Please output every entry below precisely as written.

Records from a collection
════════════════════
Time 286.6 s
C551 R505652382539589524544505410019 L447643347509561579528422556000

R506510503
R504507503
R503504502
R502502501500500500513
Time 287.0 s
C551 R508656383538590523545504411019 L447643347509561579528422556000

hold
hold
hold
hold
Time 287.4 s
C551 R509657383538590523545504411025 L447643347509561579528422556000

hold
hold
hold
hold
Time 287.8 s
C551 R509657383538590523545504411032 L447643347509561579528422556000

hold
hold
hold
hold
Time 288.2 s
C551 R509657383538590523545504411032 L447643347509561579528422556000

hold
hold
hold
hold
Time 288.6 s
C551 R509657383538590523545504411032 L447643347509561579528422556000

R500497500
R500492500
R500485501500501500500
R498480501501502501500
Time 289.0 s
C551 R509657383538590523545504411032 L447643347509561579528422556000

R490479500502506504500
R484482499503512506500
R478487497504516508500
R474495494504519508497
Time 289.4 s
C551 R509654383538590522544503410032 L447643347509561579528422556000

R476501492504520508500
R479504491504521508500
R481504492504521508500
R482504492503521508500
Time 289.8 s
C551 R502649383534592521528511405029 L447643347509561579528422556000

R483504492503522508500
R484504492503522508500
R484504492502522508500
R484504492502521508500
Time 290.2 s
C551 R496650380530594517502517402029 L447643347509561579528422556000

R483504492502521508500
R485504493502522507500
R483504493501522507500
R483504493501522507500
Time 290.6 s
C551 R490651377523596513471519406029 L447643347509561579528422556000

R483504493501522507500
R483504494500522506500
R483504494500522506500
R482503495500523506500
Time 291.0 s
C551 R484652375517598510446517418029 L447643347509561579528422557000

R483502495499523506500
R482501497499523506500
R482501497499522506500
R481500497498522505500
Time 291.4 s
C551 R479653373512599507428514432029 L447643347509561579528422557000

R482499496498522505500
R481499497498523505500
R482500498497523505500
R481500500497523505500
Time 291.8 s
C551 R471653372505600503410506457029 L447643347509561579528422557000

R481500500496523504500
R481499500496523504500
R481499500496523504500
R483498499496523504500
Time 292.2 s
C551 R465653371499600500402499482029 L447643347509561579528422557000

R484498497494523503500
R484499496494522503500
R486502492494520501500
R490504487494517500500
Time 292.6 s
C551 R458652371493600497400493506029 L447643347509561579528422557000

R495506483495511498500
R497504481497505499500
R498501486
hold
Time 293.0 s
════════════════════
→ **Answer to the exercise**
Time 286.6 s
C551 R505652382539589524544505410019 L447643347509561579528422556000

R506510503
R504507503
R503504502
R502502501500500500513
Time 287.0 s
C551 R508656383538590523545504411019 L447643347509561579528422556000

hold
hold
hold
hold
Time 287.4 s
C551 R509657383538590523545504411025 L447643347509561579528422556000

hold
hold
hold
hold
Time 287.8 s
C551 R509657383538590523545504411032 L447643347509561579528422556000

hold
hold
hold
hold
Time 288.2 s
C551 R509657383538590523545504411032 L447643347509561579528422556000

hold
hold
hold
hold
Time 288.6 s
C551 R509657383538590523545504411032 L447643347509561579528422556000

R500497500
R500492500
R500485501500501500500
R498480501501502501500
Time 289.0 s
C551 R509657383538590523545504411032 L447643347509561579528422556000

R490479500502506504500
R484482499503512506500
R478487497504516508500
R474495494504519508497
Time 289.4 s
C551 R509654383538590522544503410032 L447643347509561579528422556000

R476501492504520508500
R479504491504521508500
R481504492504521508500
R482504492503521508500
Time 289.8 s
C551 R502649383534592521528511405029 L447643347509561579528422556000

R483504492503522508500
R484504492503522508500
R484504492502522508500
R484504492502521508500
Time 290.2 s
C551 R496650380530594517502517402029 L447643347509561579528422556000

R483504492502521508500
R485504493502522507500
R483504493501522507500
R483504493501522507500
Time 290.6 s
C551 R490651377523596513471519406029 L447643347509561579528422556000

R483504493501522507500
R483504494500522506500
R483504494500522506500
R482503495500523506500
Time 291.0 s
C551 R484652375517598510446517418029 L447643347509561579528422557000

R483502495499523506500
R482501497499523506500
R482501497499522506500
R481500497498522505500
Time 291.4 s
C551 R479653373512599507428514432029 L447643347509561579528422557000

R482499496498522505500
R481499497498523505500
R482500498497523505500
R481500500497523505500
Time 291.8 s
C551 R471653372505600503410506457029 L447643347509561579528422557000

R481500500496523504500
R481499500496523504500
R481499500496523504500
R483498499496523504500
Time 292.2 s
C551 R465653371499600500402499482029 L447643347509561579528422557000

R484498497494523503500
R484499496494522503500
R486502492494520501500
R490504487494517500500
Time 292.6 s
C551 R458652371493600497400493506029 L447643347509561579528422557000

R495506483495511498500
R497504481497505499500
R498501486
hold
Time 293.0 s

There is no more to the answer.